For Irma and Natie, inner transformation became not a one-time feat, but a way of life. They both constantly strive to learn and to grow. At the age of 66, Natie learned from Irma how to make challah. Every Thursday night, a band of young American students from a local Jewish-learning program would crowd into the Charles's kitchen to watch Natie demonstrate how to make challah dough and Irma demonstrate how to braid it. While in his 70s, Natie adopted the practice of carrying a notepad with him wherever he goes. When he hears an interesting lesson about the week's Torah portion, he jots it down. At the Shabbat table, he pulls out the notepad and delivers "a word of Torah."

For some two decades, Irma also regularly attended Torah classes where frequently a half-century separated her from the other students. Even after developing a heart condition when well into her seventies, she would struggle up two flights of steps to Rebbetzin Tziporah Heller's class on improving one's character traits. She is currently finishing her second book, another cookbook-cum-memoir, entitled, The Adventures of Bubby Irma and Her Cowboy.

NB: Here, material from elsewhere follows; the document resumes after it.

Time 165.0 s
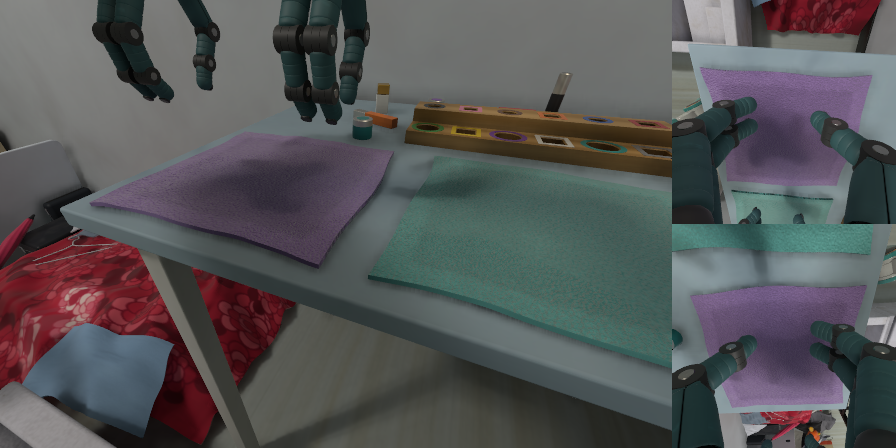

When diagnosed with cancer at the age of 82, Bubby Irma told me: "I'm trying to figure out what God wants me to learn."

For those of us a few or many years younger than Natie and Irma, their example of flexibility, perseverance, and good cheer in the face of adversity is a constant inspiration. Rabbi Shmuel Schwartz relates that when he was a 25-year-old neophyte studying in at Aish HaTorah and he would get discouraged, he would look over at Natie sitting there plugging away learning the aleph bet [the letters of the Hebrew alphabet] and be galvanized to keep trying.

In the Midrash, God proclaims: "Because Israel is young and I love him." The sages explain that "young" refers to the ability to grow and change. How much God must love Natie and Bubby Irma!